If they succeed in agreeing on a balanced budget plan, House and Senate Republicans will be obliged to pass separate legislation to make it happen, deep spending cuts included.

Judging from his State of the Union speech and his budget, Obama will be waiting — with a veto pen and a talk about the perils of austerity.

Breakdown

Defense • The Pentagon has mapped out a $2.77 trillion spending plan for the next five years, a buildup that would exceed existing budget caps by $155 billion, or 5.9 percent. The latest five-year plan accompanied a $534.3 billion Defense Department request for the year beginning Oct. 1, a 7.7 percent increase over this year’s spending. The one-year request exceeds the caps known as sequestration by about $36 billion.

Veterans • The proposed 2016 budget includes $70.2 billion in discretionary resources for 2016 for the Department of Veterans Affairs, a 7.8 percent increase over 2015 for offering “timely health care,” ending homelessness, getting jobs and earning benefits.

IRS • Spending would increase by 18 percent, providing a significant boost for an agency that has seen its funding decline by more than 10 percent since 2010. President Barack Obama’s proposal of $12.9 billion calls for more than $650 million for tax-enforcement activities and additional money for new digital services.

Education • The education budget seeks new funds to provide for students at both ends of the spectrum — early childhood and community college — as well as an increase in the money spent to educate low-income K-12 children. The president is seeking $70.7 billion in discretionary funds for education, a 5 percent increase over 2015.

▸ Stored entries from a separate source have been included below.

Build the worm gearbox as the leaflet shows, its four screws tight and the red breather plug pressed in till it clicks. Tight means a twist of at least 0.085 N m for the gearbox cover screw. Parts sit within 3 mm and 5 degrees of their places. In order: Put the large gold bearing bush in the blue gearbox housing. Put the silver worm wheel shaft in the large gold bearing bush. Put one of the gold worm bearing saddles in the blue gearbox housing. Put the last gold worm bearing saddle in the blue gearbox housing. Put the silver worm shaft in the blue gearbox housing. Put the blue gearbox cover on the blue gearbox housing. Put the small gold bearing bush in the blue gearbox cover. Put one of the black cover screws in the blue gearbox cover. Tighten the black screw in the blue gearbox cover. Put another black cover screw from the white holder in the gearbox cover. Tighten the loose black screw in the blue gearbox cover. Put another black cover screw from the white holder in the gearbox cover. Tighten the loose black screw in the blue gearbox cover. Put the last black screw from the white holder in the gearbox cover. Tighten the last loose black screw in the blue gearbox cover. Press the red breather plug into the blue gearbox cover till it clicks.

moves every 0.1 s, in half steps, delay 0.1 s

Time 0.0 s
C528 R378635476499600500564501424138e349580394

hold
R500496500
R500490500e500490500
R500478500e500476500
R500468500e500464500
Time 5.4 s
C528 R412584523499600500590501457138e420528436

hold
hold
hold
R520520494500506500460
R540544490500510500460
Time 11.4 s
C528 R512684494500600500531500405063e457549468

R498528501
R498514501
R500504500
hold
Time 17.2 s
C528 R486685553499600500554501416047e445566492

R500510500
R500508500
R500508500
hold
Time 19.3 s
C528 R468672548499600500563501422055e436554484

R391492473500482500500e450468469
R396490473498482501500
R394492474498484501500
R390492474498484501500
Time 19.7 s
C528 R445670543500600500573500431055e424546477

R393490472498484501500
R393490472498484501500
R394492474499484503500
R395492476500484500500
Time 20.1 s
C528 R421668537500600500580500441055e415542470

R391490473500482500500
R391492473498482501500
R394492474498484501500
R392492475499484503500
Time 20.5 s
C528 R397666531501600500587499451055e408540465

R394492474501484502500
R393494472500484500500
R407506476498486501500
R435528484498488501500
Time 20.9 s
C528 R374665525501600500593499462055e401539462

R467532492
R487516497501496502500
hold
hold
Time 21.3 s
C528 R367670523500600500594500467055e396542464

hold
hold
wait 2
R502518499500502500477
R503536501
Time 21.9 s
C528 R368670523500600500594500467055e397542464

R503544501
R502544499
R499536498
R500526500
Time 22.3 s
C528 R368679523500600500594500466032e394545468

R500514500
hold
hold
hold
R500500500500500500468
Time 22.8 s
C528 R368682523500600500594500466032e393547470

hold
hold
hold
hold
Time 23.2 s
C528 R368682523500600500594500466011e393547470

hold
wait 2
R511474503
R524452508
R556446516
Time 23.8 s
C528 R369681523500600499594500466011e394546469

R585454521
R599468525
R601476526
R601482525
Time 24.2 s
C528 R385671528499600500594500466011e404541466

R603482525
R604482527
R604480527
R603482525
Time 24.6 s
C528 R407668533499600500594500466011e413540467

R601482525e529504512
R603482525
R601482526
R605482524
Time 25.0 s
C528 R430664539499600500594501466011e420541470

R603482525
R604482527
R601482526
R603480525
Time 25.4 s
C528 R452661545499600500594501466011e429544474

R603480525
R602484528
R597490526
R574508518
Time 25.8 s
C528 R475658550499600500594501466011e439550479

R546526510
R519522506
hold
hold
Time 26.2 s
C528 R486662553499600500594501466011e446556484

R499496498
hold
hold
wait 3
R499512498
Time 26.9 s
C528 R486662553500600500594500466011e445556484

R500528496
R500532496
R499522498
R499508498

Environment • The Environmental Protection Agency would see a jump of nearly 9 percent next year, to $8.6 billion, reflecting new aid to states to help them meet requirements for slashing greenhouse gas emissions from power plants. But it’s far from clear whether the proposed hike will fly with congressional Republicans who oppose the White House’s carbon-cutting plans.

Homeland Security • A 9 percent increase in the department’s budget would include a massive hike in airport security and additional funds for the White House complex following a series of security lapses. The Transportation Security Administration’s aviation security efforts would rise by 18 percent to $5.8 billion.